Wednesday, March 25, 2015

the last book I ever read (Linn Ullmann's The Cold Song, excerpt three)

from The Cold Song by Linn Ullmann:

On a threadbare blanket on the threadbare couch lay Jon’s dog, with his relish for the inner organs of beasts and fowls, hence his name, Leopold, after Leopold Bloom; regular dog food was out of the question, he’d rather starve than eat regular dog food. He was a big, black Lab mix with a white patch on his chest and a doleful look in his eyes. Leopold knew that John was never going to finish his book and this worried him.
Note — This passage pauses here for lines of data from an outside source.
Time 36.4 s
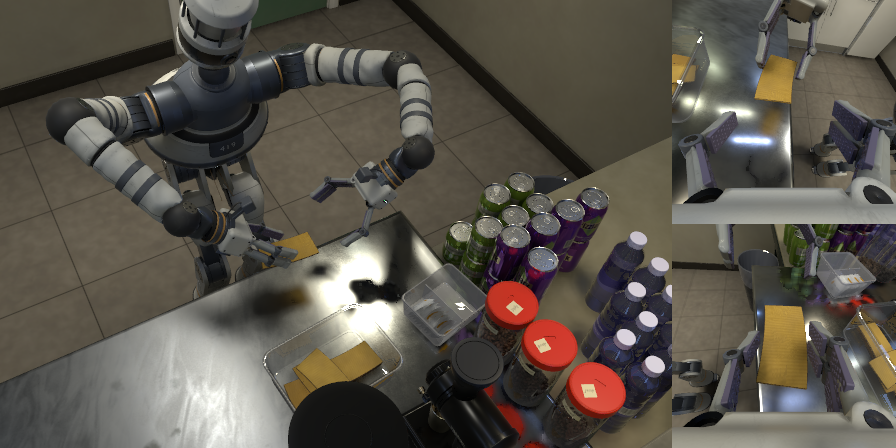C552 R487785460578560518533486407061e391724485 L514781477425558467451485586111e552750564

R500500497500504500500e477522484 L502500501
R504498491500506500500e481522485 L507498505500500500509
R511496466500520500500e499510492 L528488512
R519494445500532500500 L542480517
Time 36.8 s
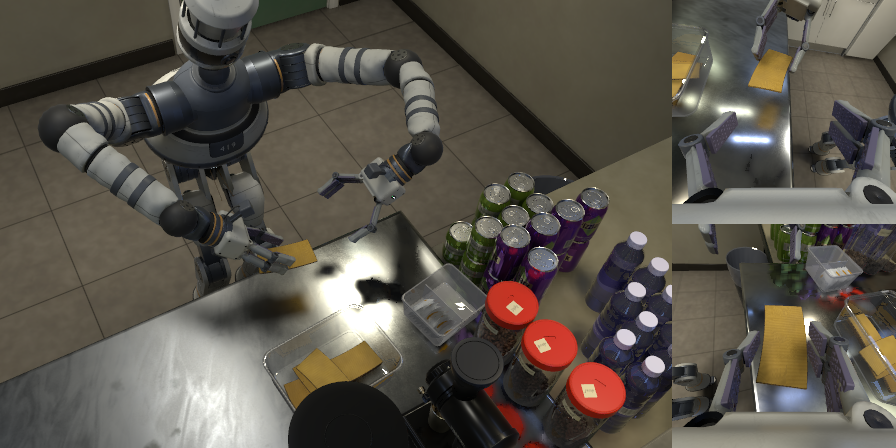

The reason that this worried him—he was, after all, a dog and not a particularly pensive dog—was that Jon had stopped taking him for long walks. Jon was incapable of doing anything until the book was finished—apart, of course, from not writing, not beginning, and not finishing.

What Jon Dreyer said to himself and also to Leopold was that once the summer was over and the book was finished, everything would return to normal and then they could go for long walks. It was still possible to finish it this summer. It was only the end of June. If he wrote ten pages a day, he would have sixty new pages every week—he’d take Sunday off and spend quality time with his children—which meant that he would have about three hundred pages by the end of August. Three hundred pages was a book. It had worked before, it could work again. Ten pages a day starting tomorrow. So day after day Jon sat at his laptop intending to write, either that or he lay on the floor next to his dog and tried to sleep, or he gazed out the window, or he read newspapers online and wrote text messages to women who might or might not reply, and after a lot of all that he ate peanuts and drank beer.